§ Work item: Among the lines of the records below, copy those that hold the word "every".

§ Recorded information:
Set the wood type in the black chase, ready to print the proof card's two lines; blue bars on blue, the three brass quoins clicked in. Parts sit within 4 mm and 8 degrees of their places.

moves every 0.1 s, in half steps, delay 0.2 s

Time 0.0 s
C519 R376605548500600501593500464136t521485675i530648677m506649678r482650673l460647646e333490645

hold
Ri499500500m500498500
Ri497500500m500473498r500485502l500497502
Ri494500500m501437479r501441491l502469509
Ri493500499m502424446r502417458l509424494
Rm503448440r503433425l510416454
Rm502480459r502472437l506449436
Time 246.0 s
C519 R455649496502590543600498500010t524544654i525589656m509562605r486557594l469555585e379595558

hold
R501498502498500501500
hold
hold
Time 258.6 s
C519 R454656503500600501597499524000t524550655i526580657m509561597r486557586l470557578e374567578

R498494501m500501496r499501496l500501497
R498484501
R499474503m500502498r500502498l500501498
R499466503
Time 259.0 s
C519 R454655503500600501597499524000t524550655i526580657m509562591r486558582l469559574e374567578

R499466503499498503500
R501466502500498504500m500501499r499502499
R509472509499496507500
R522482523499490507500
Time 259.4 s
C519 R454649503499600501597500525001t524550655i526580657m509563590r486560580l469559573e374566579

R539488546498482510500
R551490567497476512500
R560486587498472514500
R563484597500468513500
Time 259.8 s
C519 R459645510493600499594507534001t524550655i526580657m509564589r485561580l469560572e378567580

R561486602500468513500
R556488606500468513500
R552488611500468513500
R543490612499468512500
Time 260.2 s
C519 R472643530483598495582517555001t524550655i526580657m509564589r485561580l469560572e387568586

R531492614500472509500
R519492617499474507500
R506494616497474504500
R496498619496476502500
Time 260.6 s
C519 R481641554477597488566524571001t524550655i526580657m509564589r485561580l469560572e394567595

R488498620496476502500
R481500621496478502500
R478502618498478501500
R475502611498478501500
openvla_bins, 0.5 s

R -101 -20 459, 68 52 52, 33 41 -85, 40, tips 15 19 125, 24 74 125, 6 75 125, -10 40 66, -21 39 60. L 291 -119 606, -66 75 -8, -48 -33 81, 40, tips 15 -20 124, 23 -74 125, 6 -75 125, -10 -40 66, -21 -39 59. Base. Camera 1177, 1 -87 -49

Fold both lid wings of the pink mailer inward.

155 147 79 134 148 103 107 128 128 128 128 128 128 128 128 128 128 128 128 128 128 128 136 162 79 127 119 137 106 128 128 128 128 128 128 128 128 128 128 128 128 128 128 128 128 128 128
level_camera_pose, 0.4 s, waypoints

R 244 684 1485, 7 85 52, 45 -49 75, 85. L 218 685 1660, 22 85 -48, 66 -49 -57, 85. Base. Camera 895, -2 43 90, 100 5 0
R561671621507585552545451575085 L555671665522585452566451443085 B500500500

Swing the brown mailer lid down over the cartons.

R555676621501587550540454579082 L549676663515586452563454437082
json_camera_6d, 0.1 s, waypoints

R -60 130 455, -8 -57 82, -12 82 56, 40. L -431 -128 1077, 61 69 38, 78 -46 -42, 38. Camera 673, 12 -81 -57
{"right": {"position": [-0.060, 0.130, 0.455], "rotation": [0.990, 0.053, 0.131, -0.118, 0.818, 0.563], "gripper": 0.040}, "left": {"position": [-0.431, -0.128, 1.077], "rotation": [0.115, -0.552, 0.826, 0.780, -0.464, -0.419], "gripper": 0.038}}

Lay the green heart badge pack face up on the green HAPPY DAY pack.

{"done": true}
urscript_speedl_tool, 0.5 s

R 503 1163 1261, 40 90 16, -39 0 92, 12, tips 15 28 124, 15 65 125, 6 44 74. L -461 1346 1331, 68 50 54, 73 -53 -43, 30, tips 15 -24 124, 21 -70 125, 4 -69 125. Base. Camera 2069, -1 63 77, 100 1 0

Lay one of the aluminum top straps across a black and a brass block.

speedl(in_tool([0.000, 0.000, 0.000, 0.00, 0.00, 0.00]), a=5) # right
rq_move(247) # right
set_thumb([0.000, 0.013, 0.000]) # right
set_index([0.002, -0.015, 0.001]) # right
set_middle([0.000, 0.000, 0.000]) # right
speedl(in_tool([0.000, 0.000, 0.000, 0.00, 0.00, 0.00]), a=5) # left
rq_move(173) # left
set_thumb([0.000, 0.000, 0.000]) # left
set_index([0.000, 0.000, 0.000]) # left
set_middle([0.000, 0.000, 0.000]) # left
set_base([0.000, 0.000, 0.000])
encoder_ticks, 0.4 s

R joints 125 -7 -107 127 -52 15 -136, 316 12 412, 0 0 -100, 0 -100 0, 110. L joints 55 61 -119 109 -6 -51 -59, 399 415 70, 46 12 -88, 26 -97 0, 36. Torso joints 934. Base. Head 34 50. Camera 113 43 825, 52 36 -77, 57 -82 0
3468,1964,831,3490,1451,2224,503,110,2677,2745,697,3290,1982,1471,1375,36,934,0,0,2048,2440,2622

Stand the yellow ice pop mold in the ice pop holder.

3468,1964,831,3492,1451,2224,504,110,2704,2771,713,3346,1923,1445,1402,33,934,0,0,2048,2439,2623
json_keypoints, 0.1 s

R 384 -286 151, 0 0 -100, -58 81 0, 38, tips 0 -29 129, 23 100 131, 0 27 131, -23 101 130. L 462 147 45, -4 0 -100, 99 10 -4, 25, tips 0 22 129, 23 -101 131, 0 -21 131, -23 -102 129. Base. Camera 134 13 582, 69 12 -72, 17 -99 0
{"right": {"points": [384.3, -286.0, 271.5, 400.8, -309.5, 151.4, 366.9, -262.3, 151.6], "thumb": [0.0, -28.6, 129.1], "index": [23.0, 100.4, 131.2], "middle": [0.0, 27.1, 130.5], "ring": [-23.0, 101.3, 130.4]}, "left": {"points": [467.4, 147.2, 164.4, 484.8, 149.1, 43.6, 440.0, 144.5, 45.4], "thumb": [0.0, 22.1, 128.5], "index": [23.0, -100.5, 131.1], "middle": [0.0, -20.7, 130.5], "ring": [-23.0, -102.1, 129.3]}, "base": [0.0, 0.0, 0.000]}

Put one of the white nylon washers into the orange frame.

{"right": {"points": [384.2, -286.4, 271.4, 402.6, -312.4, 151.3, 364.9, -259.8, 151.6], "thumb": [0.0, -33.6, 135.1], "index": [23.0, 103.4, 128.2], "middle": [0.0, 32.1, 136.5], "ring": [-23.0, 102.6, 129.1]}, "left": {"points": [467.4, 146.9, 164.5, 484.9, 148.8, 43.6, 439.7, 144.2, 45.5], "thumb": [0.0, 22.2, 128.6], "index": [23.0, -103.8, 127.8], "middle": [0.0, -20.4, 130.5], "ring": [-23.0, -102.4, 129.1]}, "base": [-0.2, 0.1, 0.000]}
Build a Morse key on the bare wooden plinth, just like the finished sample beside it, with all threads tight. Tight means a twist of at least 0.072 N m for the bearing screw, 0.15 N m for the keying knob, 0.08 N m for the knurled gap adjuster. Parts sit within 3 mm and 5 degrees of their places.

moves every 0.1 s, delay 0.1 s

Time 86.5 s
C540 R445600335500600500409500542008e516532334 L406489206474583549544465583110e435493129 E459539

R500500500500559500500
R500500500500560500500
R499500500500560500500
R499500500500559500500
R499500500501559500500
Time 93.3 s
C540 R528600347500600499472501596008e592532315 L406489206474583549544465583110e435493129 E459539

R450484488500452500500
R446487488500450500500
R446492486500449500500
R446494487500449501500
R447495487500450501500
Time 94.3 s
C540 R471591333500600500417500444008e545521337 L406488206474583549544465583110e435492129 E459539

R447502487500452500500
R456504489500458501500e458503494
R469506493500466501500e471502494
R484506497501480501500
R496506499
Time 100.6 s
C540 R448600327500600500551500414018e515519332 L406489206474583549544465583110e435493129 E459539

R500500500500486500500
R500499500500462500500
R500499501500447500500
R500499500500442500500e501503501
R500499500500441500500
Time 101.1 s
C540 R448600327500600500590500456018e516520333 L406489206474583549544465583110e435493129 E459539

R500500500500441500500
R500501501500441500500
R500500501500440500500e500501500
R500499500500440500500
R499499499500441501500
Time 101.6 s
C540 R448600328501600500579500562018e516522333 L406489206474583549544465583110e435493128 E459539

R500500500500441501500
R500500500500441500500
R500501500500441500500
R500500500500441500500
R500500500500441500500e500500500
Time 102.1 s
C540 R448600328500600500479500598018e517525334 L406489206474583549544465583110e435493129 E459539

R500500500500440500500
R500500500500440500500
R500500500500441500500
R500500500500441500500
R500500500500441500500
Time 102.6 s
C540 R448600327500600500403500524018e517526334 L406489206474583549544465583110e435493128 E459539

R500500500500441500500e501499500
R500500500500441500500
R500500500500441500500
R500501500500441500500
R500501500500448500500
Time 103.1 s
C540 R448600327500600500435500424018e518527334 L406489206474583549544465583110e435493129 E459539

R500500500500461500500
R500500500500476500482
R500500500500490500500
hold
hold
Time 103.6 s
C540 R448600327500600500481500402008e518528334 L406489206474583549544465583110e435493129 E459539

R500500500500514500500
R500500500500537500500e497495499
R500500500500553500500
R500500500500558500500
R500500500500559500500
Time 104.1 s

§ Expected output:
moves every 0.1 s, in half steps, delay 0.2 s
moves every 0.1 s, delay 0.1 s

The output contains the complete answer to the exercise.